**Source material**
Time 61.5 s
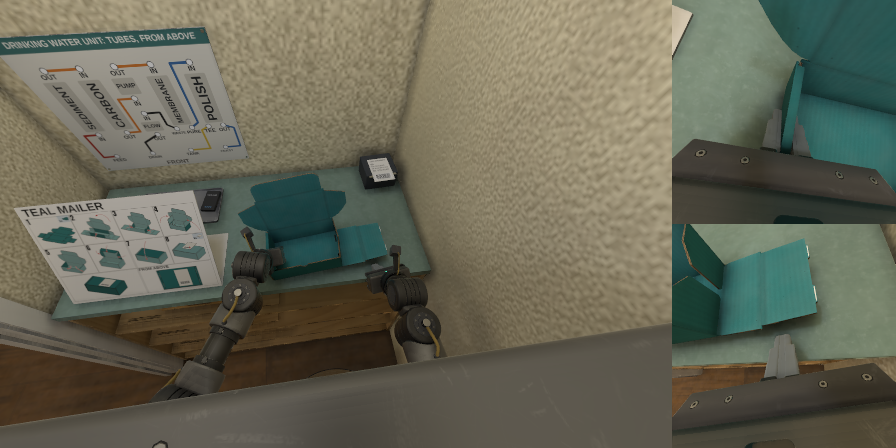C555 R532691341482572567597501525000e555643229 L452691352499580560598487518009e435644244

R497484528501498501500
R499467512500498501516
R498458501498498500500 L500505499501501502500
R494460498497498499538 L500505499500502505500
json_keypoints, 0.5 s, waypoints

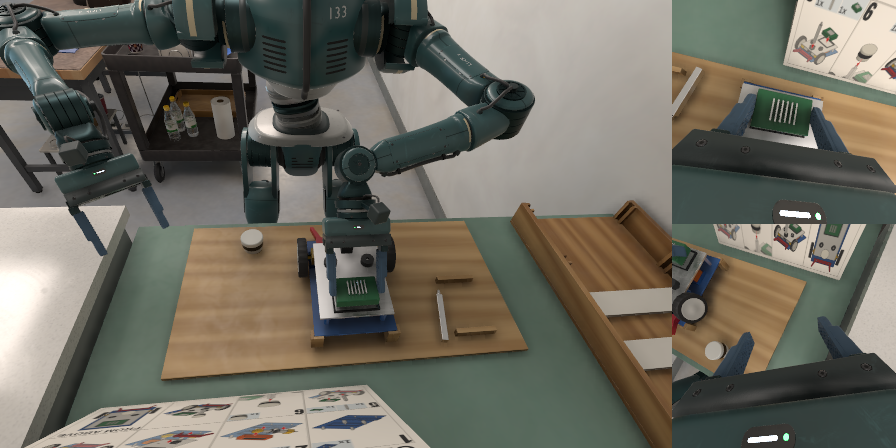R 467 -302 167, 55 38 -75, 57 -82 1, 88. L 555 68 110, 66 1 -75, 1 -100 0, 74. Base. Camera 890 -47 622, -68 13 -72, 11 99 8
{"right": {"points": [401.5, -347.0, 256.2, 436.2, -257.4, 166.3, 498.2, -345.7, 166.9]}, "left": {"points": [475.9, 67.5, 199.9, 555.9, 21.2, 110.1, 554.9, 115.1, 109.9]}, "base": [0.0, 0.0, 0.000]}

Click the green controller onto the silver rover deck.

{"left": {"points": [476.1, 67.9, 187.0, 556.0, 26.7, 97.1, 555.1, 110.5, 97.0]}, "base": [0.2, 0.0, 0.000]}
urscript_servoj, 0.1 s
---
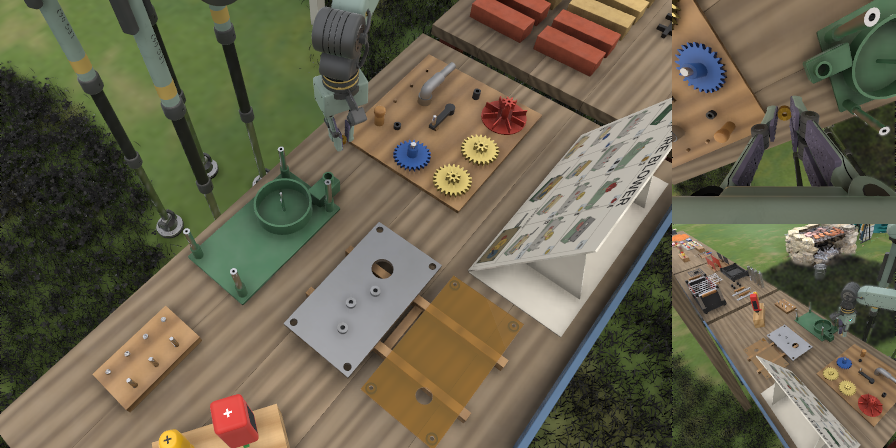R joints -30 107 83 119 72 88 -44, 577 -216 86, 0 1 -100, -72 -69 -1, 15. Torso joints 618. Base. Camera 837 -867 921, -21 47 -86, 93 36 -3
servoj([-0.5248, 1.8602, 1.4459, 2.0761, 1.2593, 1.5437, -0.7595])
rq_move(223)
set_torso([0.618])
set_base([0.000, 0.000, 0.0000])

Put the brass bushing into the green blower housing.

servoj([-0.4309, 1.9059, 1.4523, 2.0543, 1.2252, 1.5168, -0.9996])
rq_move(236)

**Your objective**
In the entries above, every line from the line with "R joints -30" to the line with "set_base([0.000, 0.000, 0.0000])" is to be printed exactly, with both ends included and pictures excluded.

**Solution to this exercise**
R joints -30 107 83 119 72 88 -44, 577 -216 86, 0 1 -100, -72 -69 -1, 15. Torso joints 618. Base. Camera 837 -867 921, -21 47 -86, 93 36 -3
servoj([-0.5248, 1.8602, 1.4459, 2.0761, 1.2593, 1.5437, -0.7595])
rq_move(223)
set_torso([0.618])
set_base([0.000, 0.000, 0.0000])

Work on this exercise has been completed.